In their native lands, these berries are prized as an ancient source of food and medicine. Here in their new home, they are more often treated as a nuisance.

At Lycoberry, we believe in using the treasures the earth gives us. And in treating the earth kindly in return. That’s why we harvest respectfully from the wild.

Q. Where does Lycoberry source its berries?

A: All our berries are wild harvested in the United States. Lycoberry is creating an innovative model for commercializing a wild crop by building a network of local foragers, people who have been passionate advocates for this plant for a long time. They know and respect the land and believe in using the gifts that nature gives us.

The founders of Lycoberry get to know the harvesters personally. They visit the land they are picking and inspect the thickets so they can feel confident that they are delivering the highest quality, most pristine fruit possible. Lycoberry crops never come from roadsides or any other site that could harbor potential contaminants. And of course, Mother Nature always farms organic even if she’s not certified!

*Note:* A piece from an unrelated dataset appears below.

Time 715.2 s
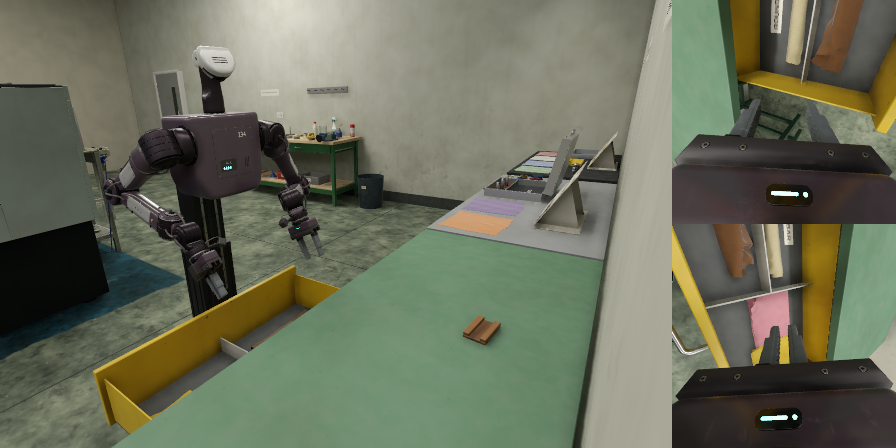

Research suggests that the time of harvest and post-harvest handling have a significant impact on the lycopene content of the berries. All of our foragers follow our strict harvest protocol that maximizes nutrient content.

Q. What about the invasive species problem?

A: Elaeagnus Umbellata was first introduced into North America in 1830 as an ornamental plant. Much later it was planted extensively by government agencies to control erosion and renew depleted land. Its ability to establish in poor soil conditions made it ideal for these projects but also helped it to proliferate, and it is now classified as an ‘invasive species’ in several states.

The spread of non-native species is considered a threat to native eco-systems, and today many government agencies and conservation groups are responding with chemical eradication strategies. Many academic ecologists, though, agree that these plants are here to stay and the best approach is to learn to get along with them.

By picking the berries, we are helping to stop the spread. Birds, deer, and other animals love these berries as much as we do. Unfortunately, they’re not as finnicky as we are about where they deposit the seeds, and new plants get started. If we get our hands on them first, the seeds will be contained.

We love the idea of turning a “weed” into a valuable crop. It is a much healthier, more sustainable solution than flooding the earth with the noxious chemicals used to kill them.

Q. How much Lycopene should I have in my diet?

A: Researchers have not reached consensus about a recommended daily intake of Lycopene. But Edward Giovannucci, lycopene expert at Harvard, advises at least 10mg.

Q. Is it possible to get too much Lycopene?

A: Several studies have shown that as a practical matter lycopene toxicity is impossible. Additionally, Lycoberry sells only whole food products, not supplements.